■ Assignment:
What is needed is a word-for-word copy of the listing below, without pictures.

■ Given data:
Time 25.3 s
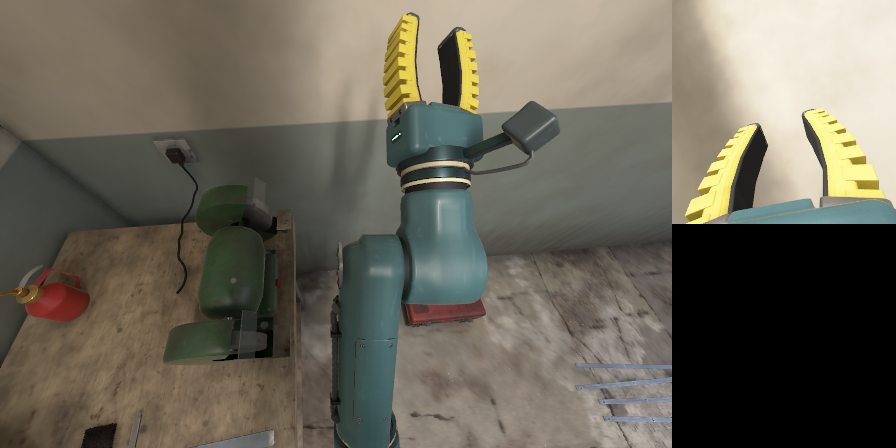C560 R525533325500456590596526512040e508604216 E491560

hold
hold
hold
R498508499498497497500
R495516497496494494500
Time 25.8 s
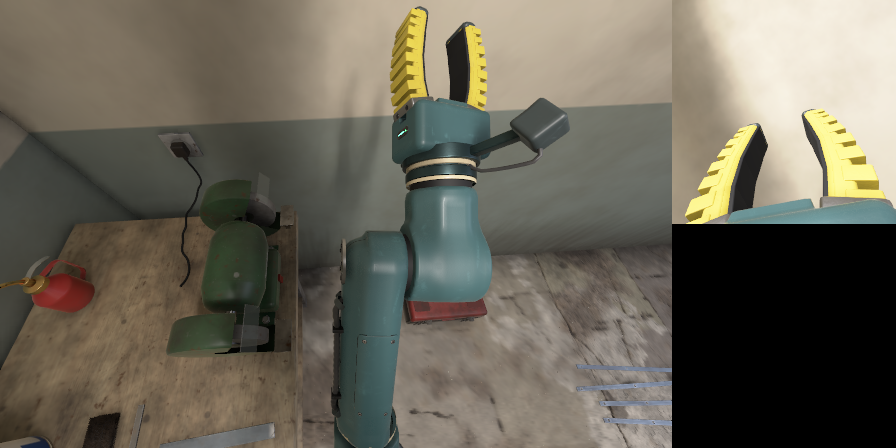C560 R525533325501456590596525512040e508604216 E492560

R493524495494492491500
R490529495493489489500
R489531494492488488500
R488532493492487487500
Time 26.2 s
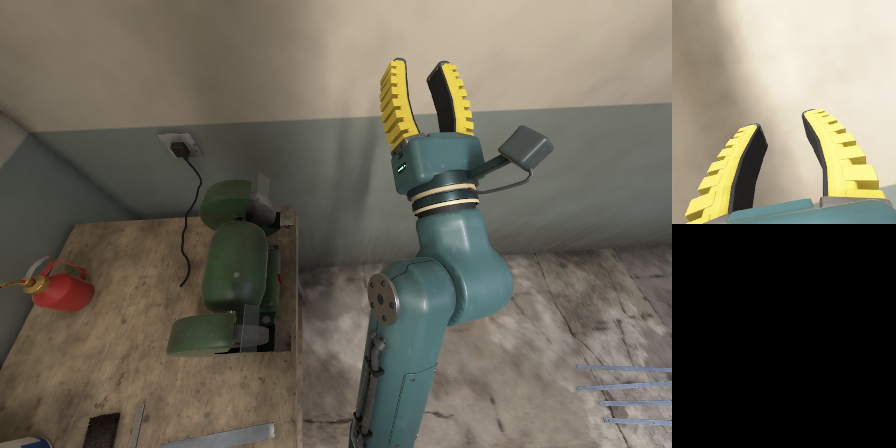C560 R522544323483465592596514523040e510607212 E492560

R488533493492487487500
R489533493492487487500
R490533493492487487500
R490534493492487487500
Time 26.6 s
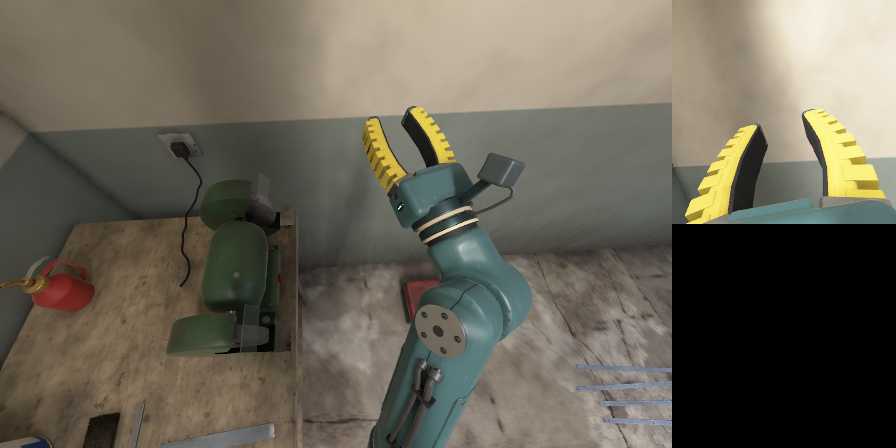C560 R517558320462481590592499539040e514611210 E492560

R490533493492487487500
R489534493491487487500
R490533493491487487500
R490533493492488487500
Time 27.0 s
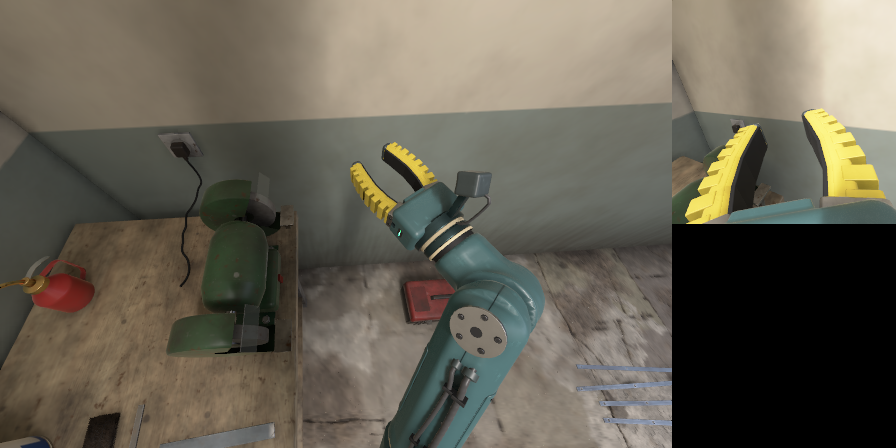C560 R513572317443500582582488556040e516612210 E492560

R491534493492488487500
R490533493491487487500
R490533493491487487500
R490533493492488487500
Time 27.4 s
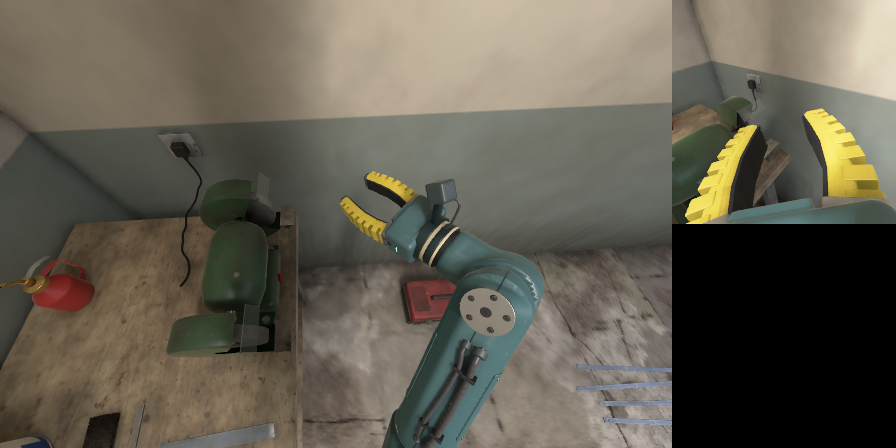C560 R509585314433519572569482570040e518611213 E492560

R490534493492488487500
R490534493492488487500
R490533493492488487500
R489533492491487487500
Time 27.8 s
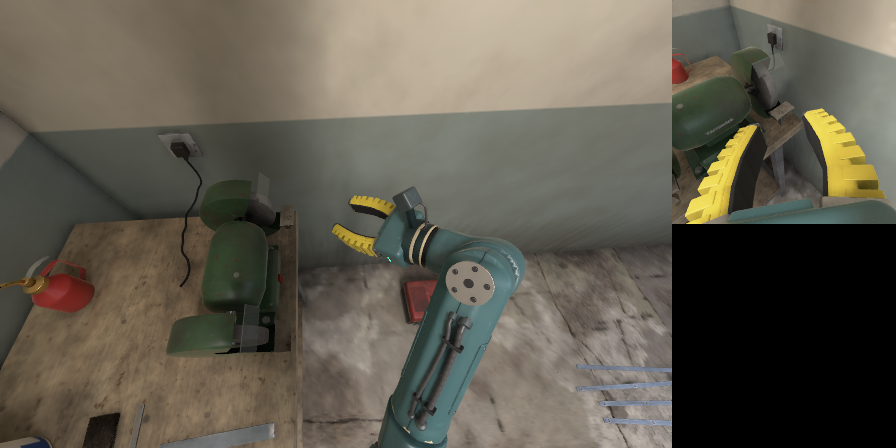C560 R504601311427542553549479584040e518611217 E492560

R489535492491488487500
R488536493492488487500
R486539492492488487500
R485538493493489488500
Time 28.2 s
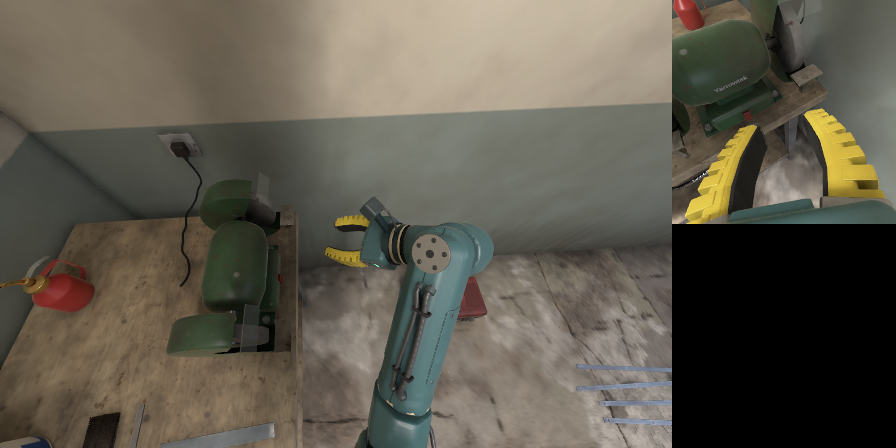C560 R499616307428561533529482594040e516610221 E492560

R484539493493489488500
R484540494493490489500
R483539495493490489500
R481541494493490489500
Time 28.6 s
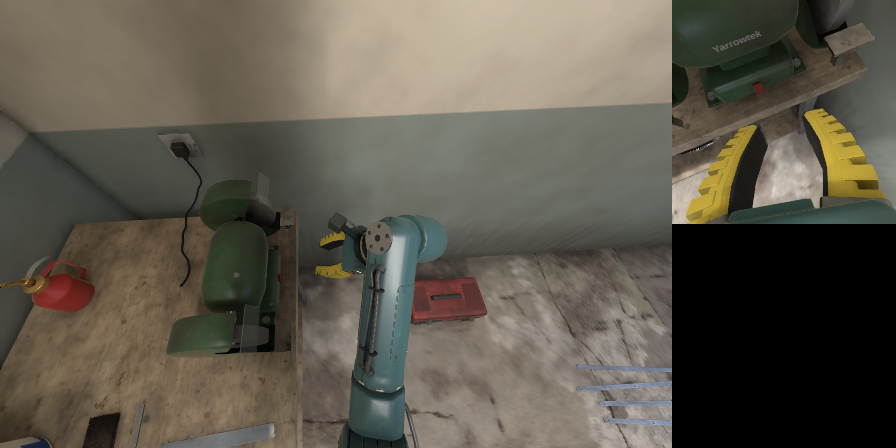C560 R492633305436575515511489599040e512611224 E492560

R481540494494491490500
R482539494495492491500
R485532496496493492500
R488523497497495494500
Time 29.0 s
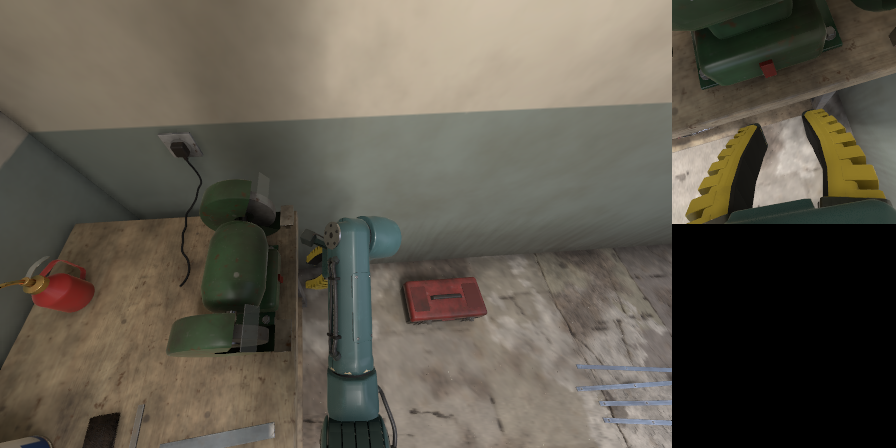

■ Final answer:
Time 25.3 s
C560 R525533325500456590596526512040e508604216 E491560

hold
hold
hold
R498508499498497497500
R495516497496494494500
Time 25.8 s
C560 R525533325501456590596525512040e508604216 E492560

R493524495494492491500
R490529495493489489500
R489531494492488488500
R488532493492487487500
Time 26.2 s
C560 R522544323483465592596514523040e510607212 E492560

R488533493492487487500
R489533493492487487500
R490533493492487487500
R490534493492487487500
Time 26.6 s
C560 R517558320462481590592499539040e514611210 E492560

R490533493492487487500
R489534493491487487500
R490533493491487487500
R490533493492488487500
Time 27.0 s
C560 R513572317443500582582488556040e516612210 E492560

R491534493492488487500
R490533493491487487500
R490533493491487487500
R490533493492488487500
Time 27.4 s
C560 R509585314433519572569482570040e518611213 E492560

R490534493492488487500
R490534493492488487500
R490533493492488487500
R489533492491487487500
Time 27.8 s
C560 R504601311427542553549479584040e518611217 E492560

R489535492491488487500
R488536493492488487500
R486539492492488487500
R485538493493489488500
Time 28.2 s
C560 R499616307428561533529482594040e516610221 E492560

R484539493493489488500
R484540494493490489500
R483539495493490489500
R481541494493490489500
Time 28.6 s
C560 R492633305436575515511489599040e512611224 E492560

R481540494494491490500
R482539494495492491500
R485532496496493492500
R488523497497495494500
Time 29.0 s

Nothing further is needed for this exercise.